Como prometimos, Tom y yo hemos ido a visitar a nuestro padre. No deseo verlo en este lugar. Prefiero recordarlo en su estudio, con un buen fuego, su pipa en la mano, los ojos brillantes y una fantástica historia a punto para entretenernos a todos. Pero supongo que incluso el sanatorio Oldham es un recuerdo mucho mejor que el que tengo de mi padre en el antro de opio de East London, tan drogado que hubiera sido capaz de canjear su alianza de boda por un poco más.

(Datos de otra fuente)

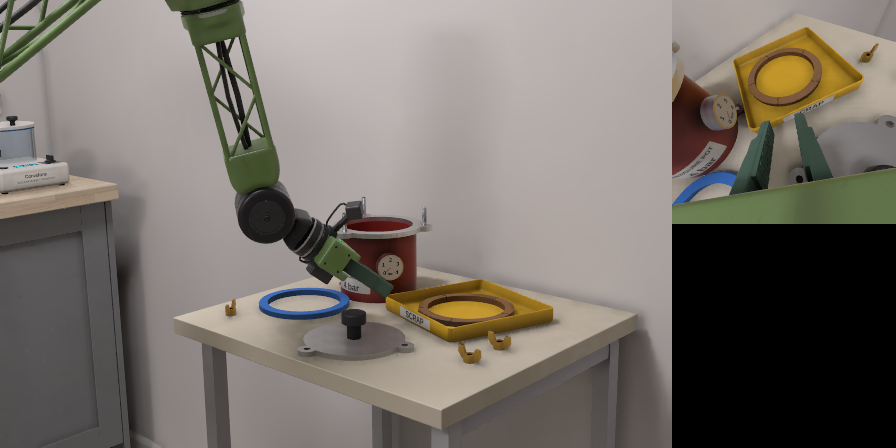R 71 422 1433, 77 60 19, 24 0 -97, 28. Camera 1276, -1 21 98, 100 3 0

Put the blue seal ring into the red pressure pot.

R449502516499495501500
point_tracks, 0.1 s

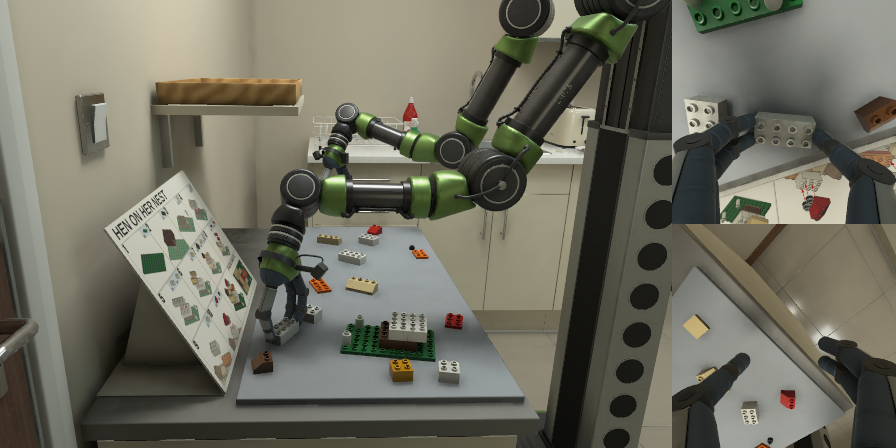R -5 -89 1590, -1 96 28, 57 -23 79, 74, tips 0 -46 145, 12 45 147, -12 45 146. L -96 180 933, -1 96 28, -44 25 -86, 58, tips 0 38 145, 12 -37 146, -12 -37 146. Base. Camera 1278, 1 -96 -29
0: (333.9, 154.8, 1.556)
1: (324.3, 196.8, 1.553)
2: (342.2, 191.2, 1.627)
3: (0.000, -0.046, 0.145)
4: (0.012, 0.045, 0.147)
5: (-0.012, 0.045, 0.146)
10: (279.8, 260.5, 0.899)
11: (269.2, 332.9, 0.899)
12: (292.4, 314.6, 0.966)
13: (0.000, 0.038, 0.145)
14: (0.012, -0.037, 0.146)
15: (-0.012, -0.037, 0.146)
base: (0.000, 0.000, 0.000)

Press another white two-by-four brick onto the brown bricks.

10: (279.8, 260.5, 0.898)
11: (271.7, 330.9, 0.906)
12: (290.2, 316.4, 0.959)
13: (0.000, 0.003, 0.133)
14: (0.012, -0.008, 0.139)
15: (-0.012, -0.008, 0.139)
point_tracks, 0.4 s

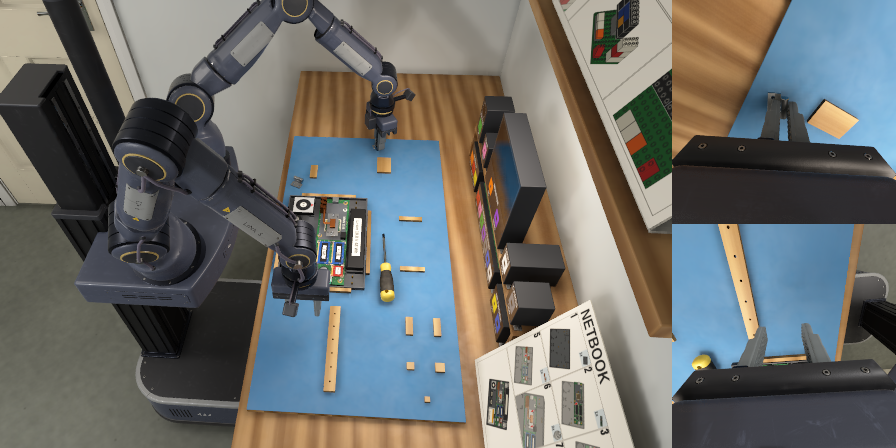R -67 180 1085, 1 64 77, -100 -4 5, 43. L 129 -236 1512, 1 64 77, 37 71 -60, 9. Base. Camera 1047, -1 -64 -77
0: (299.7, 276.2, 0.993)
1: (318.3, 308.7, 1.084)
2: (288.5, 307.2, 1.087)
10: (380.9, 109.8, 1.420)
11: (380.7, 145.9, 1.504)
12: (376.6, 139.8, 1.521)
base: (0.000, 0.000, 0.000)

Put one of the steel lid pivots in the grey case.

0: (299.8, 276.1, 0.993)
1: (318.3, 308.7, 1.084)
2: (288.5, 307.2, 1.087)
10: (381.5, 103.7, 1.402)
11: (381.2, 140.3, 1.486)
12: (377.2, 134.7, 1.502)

No, no debo pensar en eso. Hoy no.

—Recuerda, Gemma, que tienes que mostrarte alegre y contenta —me advierte Tom, mi hermano mayor, pero no por eso más sabio, mientras descendemos por la gran extensión de césped y dejamos atrás los setos primorosamente recortados, sin ramas que sobresalgan ni malas hierbas que desvirtúen su esmerada simetría.

Al pasar, le obsequio a una enfermera con una amplia sonrisa.

—Creo que recordaré cómo comportarme sin ayuda de tus buenos consejos, Thomas —contesto entre dientes.

—Eso espero.

Con sinceridad, ¿para qué sirven los hermanos excepto para atormentarte e irritarte a partes iguales?

—De verdad, Thomas, deberías tener más cuidado con el desayuno. Tienes una descomunal mancha de huevo en la camisa.

Presa del pánico, Tom se manosea la prenda de ropa.

—¡No la veo!

—A tu derecha —le doy un golpecito en la sien—, aquí.

—¿Qué?

—Feliz día de los Inocentes.

Su boca se tuerce en una sonrisa de suficiencia.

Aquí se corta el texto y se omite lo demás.